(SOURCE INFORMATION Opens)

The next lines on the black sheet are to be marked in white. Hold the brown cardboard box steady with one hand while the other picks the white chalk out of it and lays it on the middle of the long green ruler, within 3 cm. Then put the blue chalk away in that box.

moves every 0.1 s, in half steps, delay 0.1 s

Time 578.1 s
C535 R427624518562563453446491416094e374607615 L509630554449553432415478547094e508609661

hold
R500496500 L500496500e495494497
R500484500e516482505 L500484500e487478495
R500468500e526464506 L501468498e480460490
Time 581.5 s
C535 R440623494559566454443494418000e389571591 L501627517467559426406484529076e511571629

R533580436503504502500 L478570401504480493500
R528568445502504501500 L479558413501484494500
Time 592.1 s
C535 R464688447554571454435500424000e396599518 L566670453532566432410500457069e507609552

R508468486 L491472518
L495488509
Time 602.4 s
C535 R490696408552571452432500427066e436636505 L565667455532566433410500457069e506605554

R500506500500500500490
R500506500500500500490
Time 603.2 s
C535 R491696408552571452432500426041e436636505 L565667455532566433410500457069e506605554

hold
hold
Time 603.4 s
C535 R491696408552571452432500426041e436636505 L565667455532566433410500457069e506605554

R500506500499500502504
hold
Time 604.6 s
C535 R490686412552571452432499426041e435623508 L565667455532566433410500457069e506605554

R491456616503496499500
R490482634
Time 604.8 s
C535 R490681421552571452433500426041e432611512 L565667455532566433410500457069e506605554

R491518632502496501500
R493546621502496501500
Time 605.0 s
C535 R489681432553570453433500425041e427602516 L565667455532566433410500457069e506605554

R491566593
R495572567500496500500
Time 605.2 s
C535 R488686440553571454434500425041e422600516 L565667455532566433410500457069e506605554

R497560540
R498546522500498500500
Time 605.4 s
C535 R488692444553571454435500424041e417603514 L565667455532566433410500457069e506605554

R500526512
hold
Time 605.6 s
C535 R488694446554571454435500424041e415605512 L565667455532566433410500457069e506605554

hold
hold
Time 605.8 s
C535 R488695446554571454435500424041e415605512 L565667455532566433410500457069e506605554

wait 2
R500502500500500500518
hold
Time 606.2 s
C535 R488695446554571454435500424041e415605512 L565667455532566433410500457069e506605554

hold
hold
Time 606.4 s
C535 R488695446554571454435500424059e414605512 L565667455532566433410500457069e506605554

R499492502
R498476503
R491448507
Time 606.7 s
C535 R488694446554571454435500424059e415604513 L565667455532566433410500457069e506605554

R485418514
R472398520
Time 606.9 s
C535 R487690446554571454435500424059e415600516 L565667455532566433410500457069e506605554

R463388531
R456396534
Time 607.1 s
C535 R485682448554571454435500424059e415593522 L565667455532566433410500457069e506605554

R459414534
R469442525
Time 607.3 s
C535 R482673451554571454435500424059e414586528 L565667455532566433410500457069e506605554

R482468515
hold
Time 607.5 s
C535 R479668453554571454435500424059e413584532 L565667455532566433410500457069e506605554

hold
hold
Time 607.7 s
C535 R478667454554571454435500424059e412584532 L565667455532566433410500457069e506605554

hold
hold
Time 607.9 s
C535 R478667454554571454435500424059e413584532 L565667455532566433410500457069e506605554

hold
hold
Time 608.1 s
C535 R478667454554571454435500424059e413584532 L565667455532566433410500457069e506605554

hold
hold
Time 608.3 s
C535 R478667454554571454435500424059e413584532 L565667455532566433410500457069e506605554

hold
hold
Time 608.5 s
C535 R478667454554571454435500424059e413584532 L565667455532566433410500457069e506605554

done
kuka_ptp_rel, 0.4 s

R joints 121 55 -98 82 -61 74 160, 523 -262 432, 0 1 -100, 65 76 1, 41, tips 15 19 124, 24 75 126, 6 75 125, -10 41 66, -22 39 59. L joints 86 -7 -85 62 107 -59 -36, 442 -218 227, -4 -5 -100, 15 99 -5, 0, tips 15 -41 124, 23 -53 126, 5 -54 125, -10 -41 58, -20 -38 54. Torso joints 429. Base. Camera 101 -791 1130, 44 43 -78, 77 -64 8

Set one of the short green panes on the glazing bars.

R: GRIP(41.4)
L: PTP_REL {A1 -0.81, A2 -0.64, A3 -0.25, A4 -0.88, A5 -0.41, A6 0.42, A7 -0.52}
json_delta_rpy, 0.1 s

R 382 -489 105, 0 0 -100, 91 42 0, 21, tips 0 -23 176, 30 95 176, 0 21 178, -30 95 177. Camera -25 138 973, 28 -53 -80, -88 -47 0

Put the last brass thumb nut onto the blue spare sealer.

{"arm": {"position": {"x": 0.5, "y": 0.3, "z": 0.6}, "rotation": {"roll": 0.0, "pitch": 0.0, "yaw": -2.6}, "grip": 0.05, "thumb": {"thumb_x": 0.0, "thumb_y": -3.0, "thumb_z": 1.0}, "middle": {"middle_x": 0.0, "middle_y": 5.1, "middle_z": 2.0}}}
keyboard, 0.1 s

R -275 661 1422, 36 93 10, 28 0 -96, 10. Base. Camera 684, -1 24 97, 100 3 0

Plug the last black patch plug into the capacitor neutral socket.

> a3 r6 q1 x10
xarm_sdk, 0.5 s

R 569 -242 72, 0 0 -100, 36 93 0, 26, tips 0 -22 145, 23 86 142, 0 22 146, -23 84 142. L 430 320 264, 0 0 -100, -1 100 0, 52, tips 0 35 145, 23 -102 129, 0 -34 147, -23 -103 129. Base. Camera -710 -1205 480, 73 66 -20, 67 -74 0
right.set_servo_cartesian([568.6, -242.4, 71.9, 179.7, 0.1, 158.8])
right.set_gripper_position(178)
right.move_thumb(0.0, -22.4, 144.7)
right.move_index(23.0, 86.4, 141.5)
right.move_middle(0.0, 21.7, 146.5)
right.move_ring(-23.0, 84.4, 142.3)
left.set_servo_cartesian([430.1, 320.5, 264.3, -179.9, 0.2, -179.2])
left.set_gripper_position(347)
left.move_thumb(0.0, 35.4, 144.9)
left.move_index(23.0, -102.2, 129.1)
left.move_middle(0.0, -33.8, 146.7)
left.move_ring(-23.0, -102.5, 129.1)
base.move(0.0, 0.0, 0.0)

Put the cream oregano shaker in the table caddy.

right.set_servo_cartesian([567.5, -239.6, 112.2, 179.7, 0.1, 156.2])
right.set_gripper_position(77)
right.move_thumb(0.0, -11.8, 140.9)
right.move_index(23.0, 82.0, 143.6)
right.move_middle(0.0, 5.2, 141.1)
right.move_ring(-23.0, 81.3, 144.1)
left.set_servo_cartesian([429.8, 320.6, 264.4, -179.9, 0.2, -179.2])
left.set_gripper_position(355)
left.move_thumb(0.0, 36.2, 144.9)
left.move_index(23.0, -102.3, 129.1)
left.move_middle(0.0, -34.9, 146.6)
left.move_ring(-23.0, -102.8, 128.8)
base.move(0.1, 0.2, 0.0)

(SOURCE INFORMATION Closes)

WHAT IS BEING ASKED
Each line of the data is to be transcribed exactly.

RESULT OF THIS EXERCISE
The next lines on the black sheet are to be marked in white. Hold the brown cardboard box steady with one hand while the other picks the white chalk out of it and lays it on the middle of the long green ruler, within 3 cm. Then put the blue chalk away in that box.

moves every 0.1 s, in half steps, delay 0.1 s

Time 578.1 s
C535 R427624518562563453446491416094e374607615 L509630554449553432415478547094e508609661

hold
R500496500 L500496500e495494497
R500484500e516482505 L500484500e487478495
R500468500e526464506 L501468498e480460490
Time 581.5 s
C535 R440623494559566454443494418000e389571591 L501627517467559426406484529076e511571629

R533580436503504502500 L478570401504480493500
R528568445502504501500 L479558413501484494500
Time 592.1 s
C535 R464688447554571454435500424000e396599518 L566670453532566432410500457069e507609552

R508468486 L491472518
L495488509
Time 602.4 s
C535 R490696408552571452432500427066e436636505 L565667455532566433410500457069e506605554

R500506500500500500490
R500506500500500500490
Time 603.2 s
C535 R491696408552571452432500426041e436636505 L565667455532566433410500457069e506605554

hold
hold
Time 603.4 s
C535 R491696408552571452432500426041e436636505 L565667455532566433410500457069e506605554

R500506500499500502504
hold
Time 604.6 s
C535 R490686412552571452432499426041e435623508 L565667455532566433410500457069e506605554

R491456616503496499500
R490482634
Time 604.8 s
C535 R490681421552571452433500426041e432611512 L565667455532566433410500457069e506605554

R491518632502496501500
R493546621502496501500
Time 605.0 s
C535 R489681432553570453433500425041e427602516 L565667455532566433410500457069e506605554

R491566593
R495572567500496500500
Time 605.2 s
C535 R488686440553571454434500425041e422600516 L565667455532566433410500457069e506605554

R497560540
R498546522500498500500
Time 605.4 s
C535 R488692444553571454435500424041e417603514 L565667455532566433410500457069e506605554

R500526512
hold
Time 605.6 s
C535 R488694446554571454435500424041e415605512 L565667455532566433410500457069e506605554

hold
hold
Time 605.8 s
C535 R488695446554571454435500424041e415605512 L565667455532566433410500457069e506605554

wait 2
R500502500500500500518
hold
Time 606.2 s
C535 R488695446554571454435500424041e415605512 L565667455532566433410500457069e506605554

hold
hold
Time 606.4 s
C535 R488695446554571454435500424059e414605512 L565667455532566433410500457069e506605554

R499492502
R498476503
R491448507
Time 606.7 s
C535 R488694446554571454435500424059e415604513 L565667455532566433410500457069e506605554

R485418514
R472398520
Time 606.9 s
C535 R487690446554571454435500424059e415600516 L565667455532566433410500457069e506605554

R463388531
R456396534
Time 607.1 s
C535 R485682448554571454435500424059e415593522 L565667455532566433410500457069e506605554

R459414534
R469442525
Time 607.3 s
C535 R482673451554571454435500424059e414586528 L565667455532566433410500457069e506605554

R482468515
hold
Time 607.5 s
C535 R479668453554571454435500424059e413584532 L565667455532566433410500457069e506605554

hold
hold
Time 607.7 s
C535 R478667454554571454435500424059e412584532 L565667455532566433410500457069e506605554

hold
hold
Time 607.9 s
C535 R478667454554571454435500424059e413584532 L565667455532566433410500457069e506605554

hold
hold
Time 608.1 s
C535 R478667454554571454435500424059e413584532 L565667455532566433410500457069e506605554

hold
hold
Time 608.3 s
C535 R478667454554571454435500424059e413584532 L565667455532566433410500457069e506605554

hold
hold
Time 608.5 s
C535 R478667454554571454435500424059e413584532 L565667455532566433410500457069e506605554

done
kuka_ptp_rel, 0.4 s

R joints 121 55 -98 82 -61 74 160, 523 -262 432, 0 1 -100, 65 76 1, 41, tips 15 19 124, 24 75 126, 6 75 125, -10 41 66, -22 39 59. L joints 86 -7 -85 62 107 -59 -36, 442 -218 227, -4 -5 -100, 15 99 -5, 0, tips 15 -41 124, 23 -53 126, 5 -54 125, -10 -41 58, -20 -38 54. Torso joints 429. Base. Camera 101 -791 1130, 44 43 -78, 77 -64 8

Set one of the short green panes on the glazing bars.

R: GRIP(41.4)
L: PTP_REL {A1 -0.81, A2 -0.64, A3 -0.25, A4 -0.88, A5 -0.41, A6 0.42, A7 -0.52}
json_delta_rpy, 0.1 s

R 382 -489 105, 0 0 -100, 91 42 0, 21, tips 0 -23 176, 30 95 176, 0 21 178, -30 95 177. Camera -25 138 973, 28 -53 -80, -88 -47 0

Put the last brass thumb nut onto the blue spare sealer.

{"arm": {"position": {"x": 0.5, "y": 0.3, "z": 0.6}, "rotation": {"roll": 0.0, "pitch": 0.0, "yaw": -2.6}, "grip": 0.05, "thumb": {"thumb_x": 0.0, "thumb_y": -3.0, "thumb_z": 1.0}, "middle": {"middle_x": 0.0, "middle_y": 5.1, "middle_z": 2.0}}}
keyboard, 0.1 s

R -275 661 1422, 36 93 10, 28 0 -96, 10. Base. Camera 684, -1 24 97, 100 3 0

Plug the last black patch plug into the capacitor neutral socket.

> a3 r6 q1 x10
xarm_sdk, 0.5 s

R 569 -242 72, 0 0 -100, 36 93 0, 26, tips 0 -22 145, 23 86 142, 0 22 146, -23 84 142. L 430 320 264, 0 0 -100, -1 100 0, 52, tips 0 35 145, 23 -102 129, 0 -34 147, -23 -103 129. Base. Camera -710 -1205 480, 73 66 -20, 67 -74 0
right.set_servo_cartesian([568.6, -242.4, 71.9, 179.7, 0.1, 158.8])
right.set_gripper_position(178)
right.move_thumb(0.0, -22.4, 144.7)
right.move_index(23.0, 86.4, 141.5)
right.move_middle(0.0, 21.7, 146.5)
right.move_ring(-23.0, 84.4, 142.3)
left.set_servo_cartesian([430.1, 320.5, 264.3, -179.9, 0.2, -179.2])
left.set_gripper_position(347)
left.move_thumb(0.0, 35.4, 144.9)
left.move_index(23.0, -102.2, 129.1)
left.move_middle(0.0, -33.8, 146.7)
left.move_ring(-23.0, -102.5, 129.1)
base.move(0.0, 0.0, 0.0)

Put the cream oregano shaker in the table caddy.

right.set_servo_cartesian([567.5, -239.6, 112.2, 179.7, 0.1, 156.2])
right.set_gripper_position(77)
right.move_thumb(0.0, -11.8, 140.9)
right.move_index(23.0, 82.0, 143.6)
right.move_middle(0.0, 5.2, 141.1)
right.move_ring(-23.0, 81.3, 144.1)
left.set_servo_cartesian([429.8, 320.6, 264.4, -179.9, 0.2, -179.2])
left.set_gripper_position(355)
left.move_thumb(0.0, 36.2, 144.9)
left.move_index(23.0, -102.3, 129.1)
left.move_middle(0.0, -34.9, 146.6)
left.move_ring(-23.0, -102.8, 128.8)
base.move(0.1, 0.2, 0.0)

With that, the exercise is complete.